SOCRATE [153a] E chi allora potrebbe avventurarsi contro, ecco, un cotale esercito ed il comandante Omero senza divenire ridicolo?
TEETETO Non facile, o Socrate.
SOCRATE No infatti, o Teeteto. Poiché anche queste son sufficienti prove per l’argomento, cioè: mentre il movimento produce il sembiante essere, ovvero il divenire generativo, la quiete produce il non essere e perire: infatti il caldo, ovvero il fuoco, il quale genera e gestisce pure le altre cose, si genera esso stesso a partire da trasferimento ed attrito; questi due, or dunque, son movimenti.

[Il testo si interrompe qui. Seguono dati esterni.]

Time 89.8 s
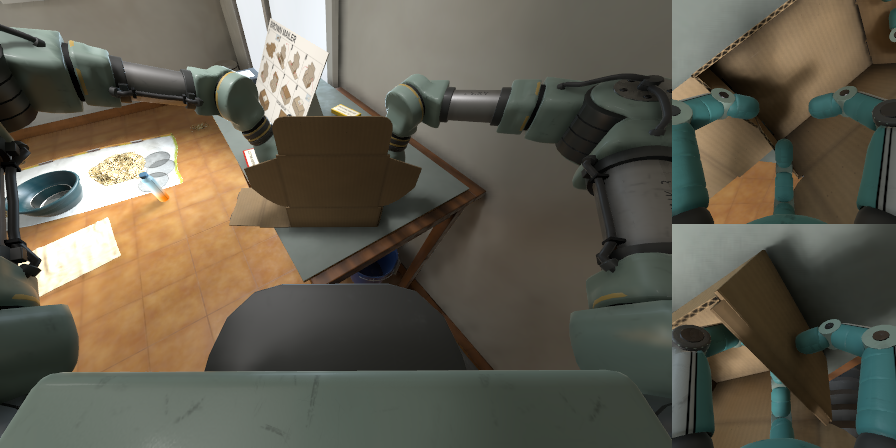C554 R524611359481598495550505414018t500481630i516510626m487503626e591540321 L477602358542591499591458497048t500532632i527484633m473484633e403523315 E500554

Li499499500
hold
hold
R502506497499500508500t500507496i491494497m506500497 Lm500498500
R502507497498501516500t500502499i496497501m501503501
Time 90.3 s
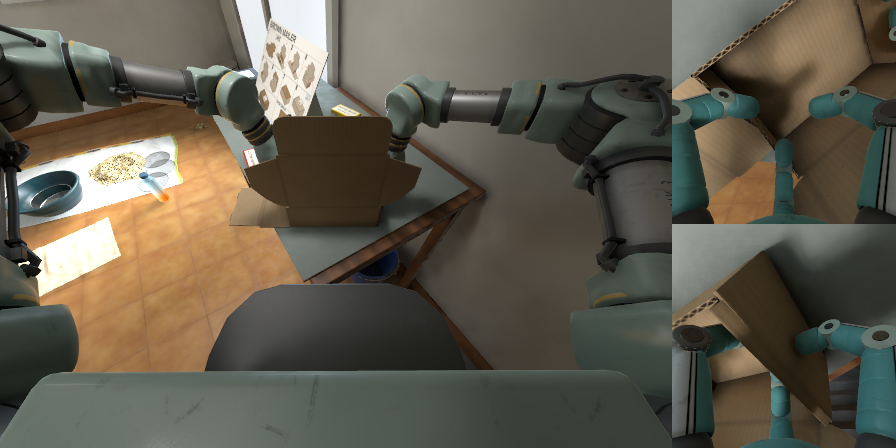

O non son questi i generatori del fuoco?
TEETETO [153b] Ebbene sì, questi.
SOCRATE E pure il genere, ecco, dei viventi nasce a partire da questi stessi generatori.
TEETETO E come no?
SOCRATE Che dici dunque? La condizione dei corpi non è distrutta sotto l’azione di quiete ed inoperosità, mentre è per lo più salvaguardata sotto l’azione di ginnastica e movimento?
TEETETO Sì.
SOCRATE E la condizione nell’anima non acquisisce concetti ed è salvaguardata e diviene migliore sotto l’azione di apprendimento e studio, che sono movimenti, mentre sotto l’azione della quiete, che è assenza d’apprendimento e di studio, [153c] non apprende alcunché e dimentica i concetti che casomai aveva appreso?
TEETETO Eccome.
SOCRATE Orbene, l’uno (movimento) non è un bene sia per l’anima sia per il corpo, mentre l’altro il contrario?
TEETETO Sembra.
SOCRATE E quindi son necessitato a parlarti di assenza di venti e bonaccia e quant’altro per argomentare che la quiete guasta e distrugge, mentre l’altro salvaguarda? E, dopo questi argomenti, il suggello: son necessitato a riferirmi all’aurea catena, con la quale Omero non intende nient’altro che il sole, [153d] e mostra che, sinché il percorso rotatorio in cielo è in moto, come pure il sole, tutte le cose nell’ambito degli dèi e degli uomini sono e son salvaguardate, se invece questo sostasse come legato, allora tutte le cose si corromperebbero ed allora si genererebbe il cosiddetto sottosopra di tutte?
TEETETO Ma mi sembra, ecco, o Socrate, che mostrasse gli argomenti dei quali discorri.
Note
(1) DK80B1.
(2) Il. XIV 201 e 302.
La traduzione si basa sull’edizione critica di Hicken: Plato, Theaetetus, edit. W.F. Hicken, in Platonis Opera, Tomus I, tetralogias I-II continens, recognoverunt brevique adnotatione critica instruxerunt E.A. Duke, W.F. Hicken, W.S.M. Nicoll, D.B. Robinson et J.C.G. Strachan, Oxford University Press, Oxford 1995.